Make a table with columns for each of the variables and a column for the number on the other side of each equation :

\left (  \begin{matrix}   37 & 5 & 11 & 2 & -5 \\   6 & 0 & 0 & 1 & 250 \\   240 & 11 & 12 & 0 & 4 \\   56 & 10 & 0 & 1 & 5 \\   0 & 0 & 2 & 30 & 15  \end{matrix}  \;  \right |  \left.  \begin{matrix}   35 \\   11 \\   -5 \\   2 \\   1  \end{matrix}  \right )

This is how you want it to look (the stars can be anything) :

\left (  \begin{matrix}   1 & * & * & * & * \\   0 & 1 & * & * & * \\   0 & 0 & 1 & * & * \\   0 & 0 & 0 & 1 & * \\   0 & 0 & 0 & 0 & 1  \end{matrix}  \;  \right |  \left.  \begin{matrix}   \mbox{*} \\   \mbox{*} \\   \mbox{*} \\   \mbox{*} \\   \mbox{*}  \end{matrix}  \right )

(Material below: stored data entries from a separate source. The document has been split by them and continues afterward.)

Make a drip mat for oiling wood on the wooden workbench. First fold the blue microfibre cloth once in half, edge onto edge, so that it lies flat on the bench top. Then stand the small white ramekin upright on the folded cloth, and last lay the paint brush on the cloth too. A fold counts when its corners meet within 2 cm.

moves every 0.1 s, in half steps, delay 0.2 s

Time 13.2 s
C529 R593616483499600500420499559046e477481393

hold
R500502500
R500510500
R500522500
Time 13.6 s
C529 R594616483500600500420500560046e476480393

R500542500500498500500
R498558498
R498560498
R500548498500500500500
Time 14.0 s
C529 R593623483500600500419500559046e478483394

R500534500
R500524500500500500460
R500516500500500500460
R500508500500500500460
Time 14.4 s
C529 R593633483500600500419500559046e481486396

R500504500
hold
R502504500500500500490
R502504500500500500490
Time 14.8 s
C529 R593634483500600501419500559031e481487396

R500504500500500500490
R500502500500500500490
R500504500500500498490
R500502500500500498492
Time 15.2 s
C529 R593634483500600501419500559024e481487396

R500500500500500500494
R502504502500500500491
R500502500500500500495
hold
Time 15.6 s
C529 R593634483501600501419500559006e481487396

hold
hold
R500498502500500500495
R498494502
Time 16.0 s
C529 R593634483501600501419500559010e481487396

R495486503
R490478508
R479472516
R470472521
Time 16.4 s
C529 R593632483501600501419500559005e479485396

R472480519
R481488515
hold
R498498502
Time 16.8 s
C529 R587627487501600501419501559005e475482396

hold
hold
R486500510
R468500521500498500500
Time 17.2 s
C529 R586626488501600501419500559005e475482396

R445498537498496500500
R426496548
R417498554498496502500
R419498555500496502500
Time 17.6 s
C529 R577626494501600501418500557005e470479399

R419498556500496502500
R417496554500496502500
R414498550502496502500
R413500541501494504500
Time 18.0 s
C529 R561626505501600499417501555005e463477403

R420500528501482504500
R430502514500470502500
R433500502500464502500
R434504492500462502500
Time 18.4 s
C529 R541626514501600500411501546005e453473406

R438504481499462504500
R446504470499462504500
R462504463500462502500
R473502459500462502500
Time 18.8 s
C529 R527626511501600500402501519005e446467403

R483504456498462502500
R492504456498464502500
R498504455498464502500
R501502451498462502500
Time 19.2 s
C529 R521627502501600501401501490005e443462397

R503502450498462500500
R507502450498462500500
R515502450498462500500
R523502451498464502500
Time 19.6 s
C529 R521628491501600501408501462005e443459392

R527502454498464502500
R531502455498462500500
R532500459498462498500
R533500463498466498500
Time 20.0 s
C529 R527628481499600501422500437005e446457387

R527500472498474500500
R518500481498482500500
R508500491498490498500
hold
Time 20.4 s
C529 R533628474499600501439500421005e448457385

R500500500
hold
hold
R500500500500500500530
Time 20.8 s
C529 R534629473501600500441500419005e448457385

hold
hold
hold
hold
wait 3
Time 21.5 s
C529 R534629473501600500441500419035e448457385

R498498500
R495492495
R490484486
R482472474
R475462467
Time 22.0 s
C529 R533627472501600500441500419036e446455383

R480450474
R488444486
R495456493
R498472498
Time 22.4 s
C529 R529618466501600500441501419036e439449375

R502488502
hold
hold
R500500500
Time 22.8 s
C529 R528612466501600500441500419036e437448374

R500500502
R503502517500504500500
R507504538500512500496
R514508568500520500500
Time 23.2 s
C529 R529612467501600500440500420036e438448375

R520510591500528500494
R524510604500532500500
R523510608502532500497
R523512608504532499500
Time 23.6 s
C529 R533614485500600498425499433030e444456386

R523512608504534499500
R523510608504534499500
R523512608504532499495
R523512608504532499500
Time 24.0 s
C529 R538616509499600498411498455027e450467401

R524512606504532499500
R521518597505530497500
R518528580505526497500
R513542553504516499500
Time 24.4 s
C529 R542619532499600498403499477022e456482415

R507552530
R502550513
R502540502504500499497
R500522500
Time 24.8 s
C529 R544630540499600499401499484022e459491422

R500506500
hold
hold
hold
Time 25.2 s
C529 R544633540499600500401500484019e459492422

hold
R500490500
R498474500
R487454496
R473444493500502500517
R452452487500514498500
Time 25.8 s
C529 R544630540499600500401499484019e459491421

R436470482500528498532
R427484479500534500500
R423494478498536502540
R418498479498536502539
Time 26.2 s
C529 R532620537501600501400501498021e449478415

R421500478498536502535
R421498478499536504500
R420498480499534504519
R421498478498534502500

The important part is that each row starts with a one and it starts a little later than the rows before, even if it looks something like this :

\left (  \begin{matrix}   1 & * & * & * & * \\   0 & 0 & 0 & 1 & * \\   0 & 0 & 0 & 0 & 0 \\   0 & 0 & 0 & 0 & 0 \\   0 & 0 & 0 & 0 & 0  \end{matrix}  \;  \right |  \left.  \begin{matrix}   \mbox{*} \\   \mbox{*} \\   0 \\   0 \\   0  \end{matrix}  \right )

Even though the each new row doesn't start exactly one square behind the last one, they all still start with one and start later and later.

You can now use three rules to change this around :

  1. Change the order of the rows however you want.
  2. Multiply everything on a row by any number except zero.
  3. Add or subtract a row from another.